The metric file reports train/validation/test MAE, RMSE, target-wise errors, the best baseline test RMSE, and the latent-ODE test-RMSE ratio to that baseline. The ratio is reported rather than hidden; this keeps the current model honest and makes future neural-ODE improvements directly comparable.

Latent-ODE predictions

Latent-ODE RMSE comparison

The failure-mode report is a deliberately skeptical artifact, not a pass/fail claim that the latent ODE is production-ready.
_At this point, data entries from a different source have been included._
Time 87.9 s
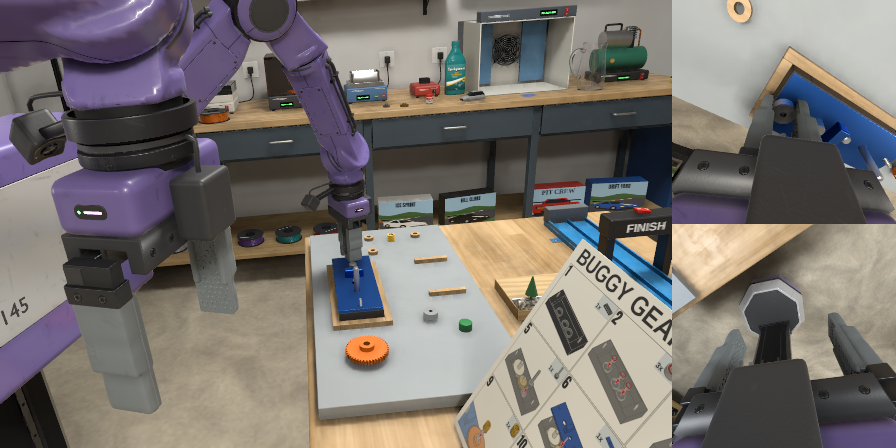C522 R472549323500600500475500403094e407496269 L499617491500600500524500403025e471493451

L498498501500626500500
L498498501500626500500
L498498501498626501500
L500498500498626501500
It records train-vs-test RMSE, late-vs-early forecast drift, and latent-vs-best-baseline ratios:

\[ R_\mathrm{drift} = \frac{\mathrm{RMSE}_\mathrm{late,test}} {\max(\mathrm{RMSE}_\mathrm{early,test},\epsilon)} , \qquad R_\mathrm{seed} = \frac{\mathrm{RMSE}_\mathrm{test}} {\max(\mathrm{RMSE}_\mathrm{train},\epsilon)} . \]

Latent-ODE failure-mode probes

Claim boundary

The manifest is claim_level = "validation". The current lane supports claims that the dataset/split/baseline/calibration contract is deterministic and that the fitted latent-ODE experiment is reproducible and schema-valid. It does not support claims that the model generalizes to production nonlinear reconnection until it is trained and tested on production-quality trajectories.

validation.json uses schema mhx.neural_ode.reproducibility.gates.v1 and gates four prerequisites together: the source seed-QI validation passed, the split manifest is disjoint and complete, all baseline arrays are finite, and the calibration report was generated from the same target tensor.

mhx neural-ode train uses schema mhx.neural_ode.training.gates.v1 and adds gates for finite fitted coefficients, finite predictions, matching prediction shapes, and held-out test forecasts.